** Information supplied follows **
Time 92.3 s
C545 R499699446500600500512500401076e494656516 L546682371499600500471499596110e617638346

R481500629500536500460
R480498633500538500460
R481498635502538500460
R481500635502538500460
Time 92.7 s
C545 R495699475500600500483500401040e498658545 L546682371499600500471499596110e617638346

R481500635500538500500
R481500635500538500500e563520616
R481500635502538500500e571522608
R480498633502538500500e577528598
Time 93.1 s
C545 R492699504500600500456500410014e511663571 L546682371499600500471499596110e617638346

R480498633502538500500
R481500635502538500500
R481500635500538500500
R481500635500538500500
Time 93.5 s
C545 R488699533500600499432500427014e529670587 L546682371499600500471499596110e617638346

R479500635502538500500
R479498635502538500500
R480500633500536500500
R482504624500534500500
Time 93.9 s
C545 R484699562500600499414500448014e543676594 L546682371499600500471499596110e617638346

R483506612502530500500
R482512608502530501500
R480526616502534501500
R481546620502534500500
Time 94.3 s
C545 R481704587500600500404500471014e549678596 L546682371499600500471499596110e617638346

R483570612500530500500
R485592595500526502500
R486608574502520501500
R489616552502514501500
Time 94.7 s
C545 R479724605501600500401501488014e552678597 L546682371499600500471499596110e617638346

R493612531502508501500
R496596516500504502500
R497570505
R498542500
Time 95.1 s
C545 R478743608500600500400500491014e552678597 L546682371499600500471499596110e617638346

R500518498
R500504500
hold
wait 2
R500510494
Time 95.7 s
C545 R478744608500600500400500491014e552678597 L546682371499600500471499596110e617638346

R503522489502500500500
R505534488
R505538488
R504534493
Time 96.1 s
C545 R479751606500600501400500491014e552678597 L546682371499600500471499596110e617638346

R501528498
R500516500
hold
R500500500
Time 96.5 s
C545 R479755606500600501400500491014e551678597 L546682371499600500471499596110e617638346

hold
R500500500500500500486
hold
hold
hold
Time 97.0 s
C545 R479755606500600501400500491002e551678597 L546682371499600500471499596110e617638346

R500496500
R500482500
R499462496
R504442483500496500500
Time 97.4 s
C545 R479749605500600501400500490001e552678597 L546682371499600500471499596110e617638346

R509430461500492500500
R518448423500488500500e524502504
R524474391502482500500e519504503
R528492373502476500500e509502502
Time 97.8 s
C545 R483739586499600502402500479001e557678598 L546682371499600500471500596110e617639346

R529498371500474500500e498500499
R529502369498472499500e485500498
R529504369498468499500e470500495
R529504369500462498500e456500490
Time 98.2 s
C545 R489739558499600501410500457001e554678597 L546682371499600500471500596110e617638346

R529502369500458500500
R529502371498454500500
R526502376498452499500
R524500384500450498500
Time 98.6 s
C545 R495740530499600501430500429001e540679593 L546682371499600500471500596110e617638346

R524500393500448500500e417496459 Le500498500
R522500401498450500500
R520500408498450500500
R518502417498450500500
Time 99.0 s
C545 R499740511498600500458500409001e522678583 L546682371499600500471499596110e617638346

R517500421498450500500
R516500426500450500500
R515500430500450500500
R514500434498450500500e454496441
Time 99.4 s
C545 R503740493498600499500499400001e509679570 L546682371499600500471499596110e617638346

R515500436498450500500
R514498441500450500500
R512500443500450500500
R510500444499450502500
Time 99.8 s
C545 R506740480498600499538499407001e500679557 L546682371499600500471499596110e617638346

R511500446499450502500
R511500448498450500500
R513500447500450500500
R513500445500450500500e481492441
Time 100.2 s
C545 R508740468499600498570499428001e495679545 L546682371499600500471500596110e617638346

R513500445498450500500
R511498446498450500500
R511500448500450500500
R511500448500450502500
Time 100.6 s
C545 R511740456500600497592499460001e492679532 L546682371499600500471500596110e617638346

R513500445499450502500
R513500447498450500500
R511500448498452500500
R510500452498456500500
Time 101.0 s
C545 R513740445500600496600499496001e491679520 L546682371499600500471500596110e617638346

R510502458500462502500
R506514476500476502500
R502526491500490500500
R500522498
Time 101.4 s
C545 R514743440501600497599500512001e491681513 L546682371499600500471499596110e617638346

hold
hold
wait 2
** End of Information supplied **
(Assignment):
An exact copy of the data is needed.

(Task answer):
Time 92.3 s
C545 R499699446500600500512500401076e494656516 L546682371499600500471499596110e617638346

R481500629500536500460
R480498633500538500460
R481498635502538500460
R481500635502538500460
Time 92.7 s
C545 R495699475500600500483500401040e498658545 L546682371499600500471499596110e617638346

R481500635500538500500
R481500635500538500500e563520616
R481500635502538500500e571522608
R480498633502538500500e577528598
Time 93.1 s
C545 R492699504500600500456500410014e511663571 L546682371499600500471499596110e617638346

R480498633502538500500
R481500635502538500500
R481500635500538500500
R481500635500538500500
Time 93.5 s
C545 R488699533500600499432500427014e529670587 L546682371499600500471499596110e617638346

R479500635502538500500
R479498635502538500500
R480500633500536500500
R482504624500534500500
Time 93.9 s
C545 R484699562500600499414500448014e543676594 L546682371499600500471499596110e617638346

R483506612502530500500
R482512608502530501500
R480526616502534501500
R481546620502534500500
Time 94.3 s
C545 R481704587500600500404500471014e549678596 L546682371499600500471499596110e617638346

R483570612500530500500
R485592595500526502500
R486608574502520501500
R489616552502514501500
Time 94.7 s
C545 R479724605501600500401501488014e552678597 L546682371499600500471499596110e617638346

R493612531502508501500
R496596516500504502500
R497570505
R498542500
Time 95.1 s
C545 R478743608500600500400500491014e552678597 L546682371499600500471499596110e617638346

R500518498
R500504500
hold
wait 2
R500510494
Time 95.7 s
C545 R478744608500600500400500491014e552678597 L546682371499600500471499596110e617638346

R503522489502500500500
R505534488
R505538488
R504534493
Time 96.1 s
C545 R479751606500600501400500491014e552678597 L546682371499600500471499596110e617638346

R501528498
R500516500
hold
R500500500
Time 96.5 s
C545 R479755606500600501400500491014e551678597 L546682371499600500471499596110e617638346

hold
R500500500500500500486
hold
hold
hold
Time 97.0 s
C545 R479755606500600501400500491002e551678597 L546682371499600500471499596110e617638346

R500496500
R500482500
R499462496
R504442483500496500500
Time 97.4 s
C545 R479749605500600501400500490001e552678597 L546682371499600500471499596110e617638346

R509430461500492500500
R518448423500488500500e524502504
R524474391502482500500e519504503
R528492373502476500500e509502502
Time 97.8 s
C545 R483739586499600502402500479001e557678598 L546682371499600500471500596110e617639346

R529498371500474500500e498500499
R529502369498472499500e485500498
R529504369498468499500e470500495
R529504369500462498500e456500490
Time 98.2 s
C545 R489739558499600501410500457001e554678597 L546682371499600500471500596110e617638346

R529502369500458500500
R529502371498454500500
R526502376498452499500
R524500384500450498500
Time 98.6 s
C545 R495740530499600501430500429001e540679593 L546682371499600500471500596110e617638346

R524500393500448500500e417496459 Le500498500
R522500401498450500500
R520500408498450500500
R518502417498450500500
Time 99.0 s
C545 R499740511498600500458500409001e522678583 L546682371499600500471499596110e617638346

R517500421498450500500
R516500426500450500500
R515500430500450500500
R514500434498450500500e454496441
Time 99.4 s
C545 R503740493498600499500499400001e509679570 L546682371499600500471499596110e617638346

R515500436498450500500
R514498441500450500500
R512500443500450500500
R510500444499450502500
Time 99.8 s
C545 R506740480498600499538499407001e500679557 L546682371499600500471499596110e617638346

R511500446499450502500
R511500448498450500500
R513500447500450500500
R513500445500450500500e481492441
Time 100.2 s
C545 R508740468499600498570499428001e495679545 L546682371499600500471500596110e617638346

R513500445498450500500
R511498446498450500500
R511500448500450500500
R511500448500450502500
Time 100.6 s
C545 R511740456500600497592499460001e492679532 L546682371499600500471500596110e617638346

R513500445499450502500
R513500447498450500500
R511500448498452500500
R510500452498456500500
Time 101.0 s
C545 R513740445500600496600499496001e491679520 L546682371499600500471500596110e617638346

R510502458500462502500
R506514476500476502500
R502526491500490500500
R500522498
Time 101.4 s
C545 R514743440501600497599500512001e491681513 L546682371499600500471499596110e617638346

hold
hold
wait 2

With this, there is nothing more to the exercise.